If consumers ever considered Johnson and Johnson just to be a family friendly health brand, the conglomerate’s legal challenges on three fronts—with problematic medical devices and drugs—may disabuse them of warm and fuzzy views.
As Bloomberg News Service reported, J&J will pay $1 billion to try to extricate itself from 95% of 6,000 lawsuits against it over defective metal-on-metal hip implants that not only caused patients great pain but also had to be surgically removed and replaced. The company still must resolve thousands of suits with patients who haven’t had replacement operations or whose implants were only partially metal.
J&J has battled over its Pinnacle implant from its DePuy unit for at least four years, losing sizable cases in Texas to patients who convinced judges and juries that the medical device maker had misled them about their artificial hips’ durability and risks, including assertions that it caused metal poisoning.
The Texas cases, Bloomberg said, eventually involved more than $1.5 billion that J&J was ordered to pay to patients harmed by its implant, though some judgements were cut or thrown out on appeal.
The company declined to comment on reports of its decisions on its hip devices, which were pulled earlier from the market. J&J may have sought to settle as many of these cases now, experts said, because it has other sizable legal challenges with which to deal.
It will be the defendant in a televised case in Oklahoma, in which the state asserts J&J played a key role in creating the nationwide opioid crisis that has become a leading killer of Americans 55 and younger. Oklahoma officials had focused their opioid case on the Sackler family and their firm Purdue, maker of the powerful painkiller OxyContin. The family and Purdue, before any trial could get underway, agreed to pay the state $270 million to resolve claims they had used dubious information, aggressive marketing, and tactics like flooding the state with pills to push excessive sales of its powerful painkiller OxyContin.
Oklahoma’s case against J&J, as opposed to its suit with Purdue, may be more difficult, the Washington Post reported. That’s because doctors wrote far fewer prescriptions for J&J opioids for Oklahomans, who also were not inundated with them, as they were with OxyContin. Further, the state is pursuing J&J with product injury-nuisance claims because its subsidiaries provided components used to make powerful and addictive painkillers, not necessarily for selling or providing the drugs.
A U.S. judge in Ohio is trying to negotiate a “global” resolution of the many federal opioid suits among drug makers, states, counties, cities, Indian tribes, individuals, and others.
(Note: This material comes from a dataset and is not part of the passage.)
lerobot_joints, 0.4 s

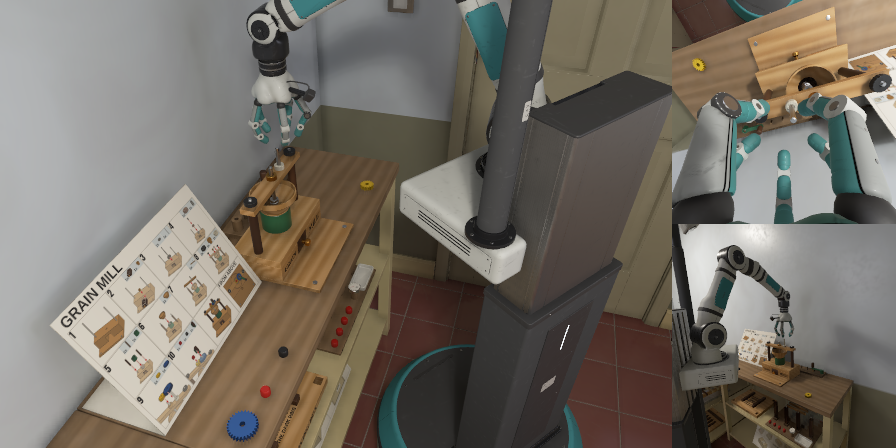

Analysts have said the judge may have decided to wave on Oklahoma’s cases, hoping the state suits will show all the parties involved the costs and risks in long, complex, and uncertain litigation, as opposed to striking a grand bargain akin to what Big Tobacco reached decades ago to settle cases over cigarettes’ proven damages.
Even as it girds for opioid suits, J&J is wrangling with thousands of suits over its talc products, notably its baby powder, and whether they may have been tainted with asbestos and contributed to longtime users’ cancers. The company has lost, big time, in some of the cases, one of which included a $4.69 billion jury decision in favor of 22 women. But J&J also has won talc suits and has gotten judgments cut or reversed on appeal.
In my practice, I see not only the harms that patients suffer while seeking medical services, but also the injury that can be inflicted on them by defective and dangerous products and the damage they sustain when given dangerous drugs. It’s a reality of the global economy that scale matters so much to corporations now. Bigger seems always to be better for them. But conglomeration carries risks, too, especially for businesses most important component—their customers.
As the Washington Post noted in its news article on J&J’s impending opioid case, the company long has held itself up as great corporate citizen with special concern for the health and wellness of women, infants, and families. As the firm proclaims on its website:
At Johnson & Johnson, we believe good health is the foundation of vibrant lives, thriving communities and forward progress. That’s why for more than 130 years, we have aimed to keep people well at every age and every stage of life. Today, as the world’s largest and most broadly based health care company, we are committed to using our reach and size for good. We strive to improve access and affordability, create healthier communities, and put a healthy mind, body and environment within reach of everyone, everywhere.
Nice words, J&J, but how well is that message, as opposed to profit seeking, resonating with your 130,000 employees? And what’s the picture that U.S. consumers should walk away with when your company is involved in thousands of lawsuits? That’s not such a wholesome picture. Caveat emptor, patient-consumers.